Why volume is unreliable
A “cup” of a dry ingredient isn’t a fixed amount — it depends on how it’s packed.
A cup of flour can weigh anywhere from about 110 g (sifted) to 160 g (scooped and packed) — a swing of over 40% in the most important ingredient in most recipes. Sugar, cocoa, and powdered sugar vary too.
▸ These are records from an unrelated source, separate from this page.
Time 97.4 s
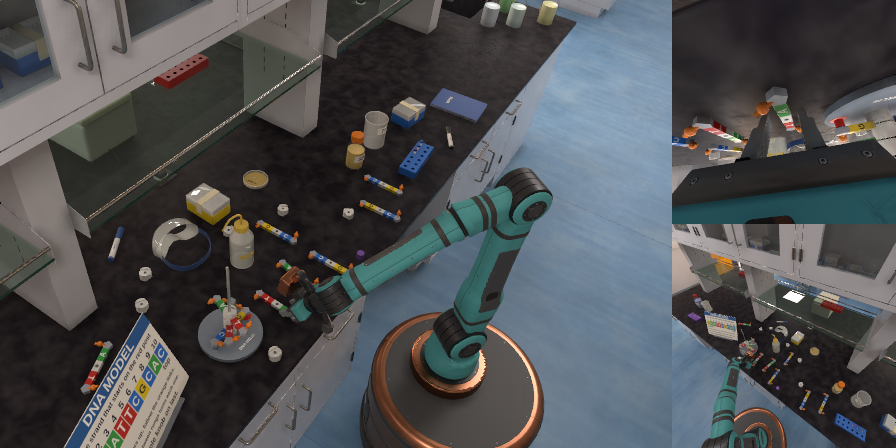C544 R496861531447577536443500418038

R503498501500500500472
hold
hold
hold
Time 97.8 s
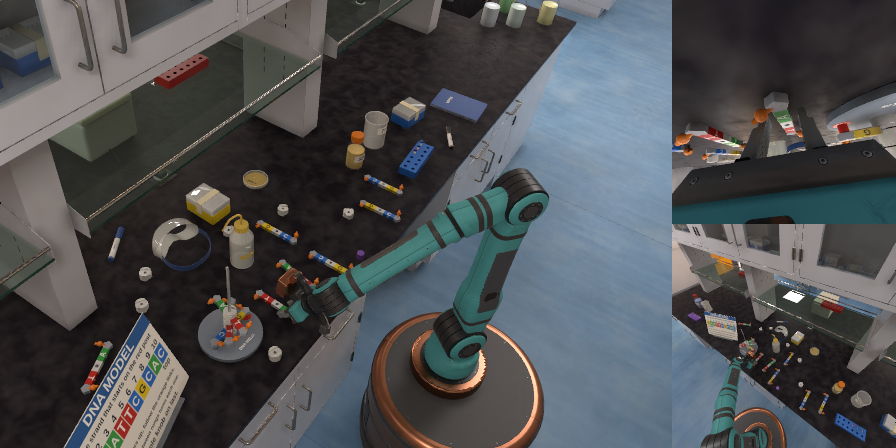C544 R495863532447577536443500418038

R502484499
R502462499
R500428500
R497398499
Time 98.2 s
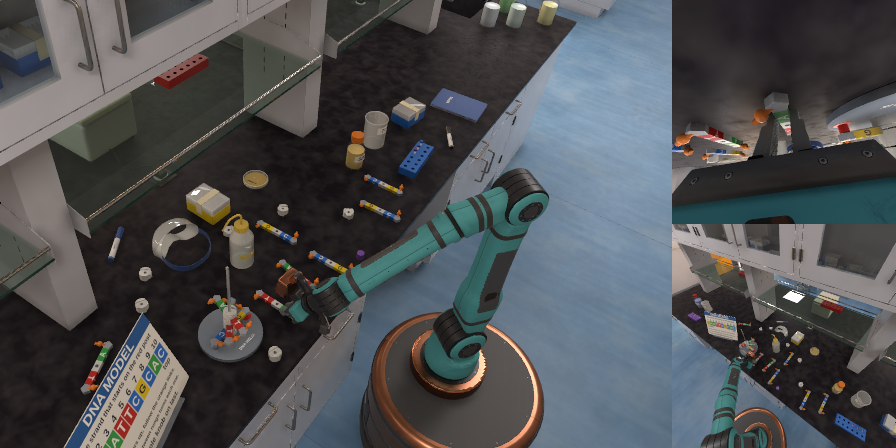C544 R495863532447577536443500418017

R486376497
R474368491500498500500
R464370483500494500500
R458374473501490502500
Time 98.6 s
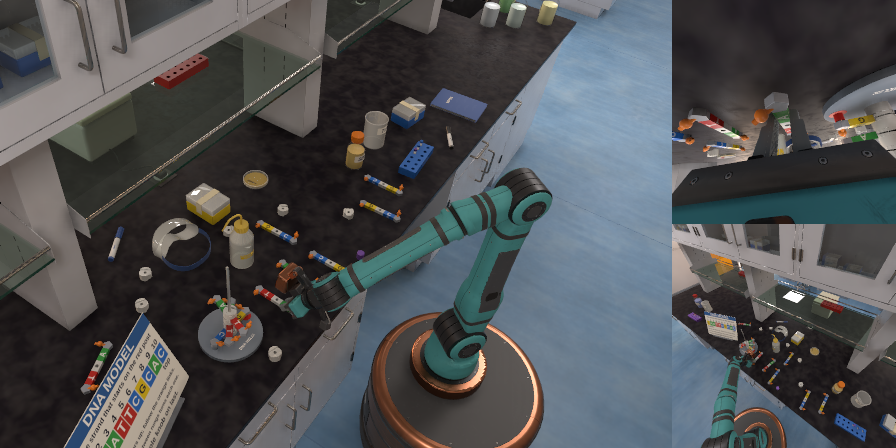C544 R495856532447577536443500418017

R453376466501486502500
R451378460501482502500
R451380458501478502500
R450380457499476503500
Weighing removes that variable completely: 125 g is 125 g, no matter who measures it or how humid the kitchen is.
What you gain by weighing
- Consistency — the same result every single time.
- Accuracy — no more dry, dense bakes from over-measured flour.
- Easy scaling — doubling or halving is simple arithmetic, with no awkward “⅔ of ¾ cup”.
- Less washing up — weigh everything into one bowl, taring between ingredients.
- Better recipes — most professional and international recipes are written in grams.
How to start baking by weight
- Get a digital scale that switches between grams and ounces (inexpensive and the highest-return baking tool there is).
- Put your bowl on the scale and press tare to zero it.
- Add each ingredient to the target weight, taring between them.
- If a recipe only gives cups, convert it once and note the grams in the margin.
Liquids can still be measured by volume (1 cup of water ≈ 240 g), but for flour, sugar, and other dry staples, weighing is far more reliable.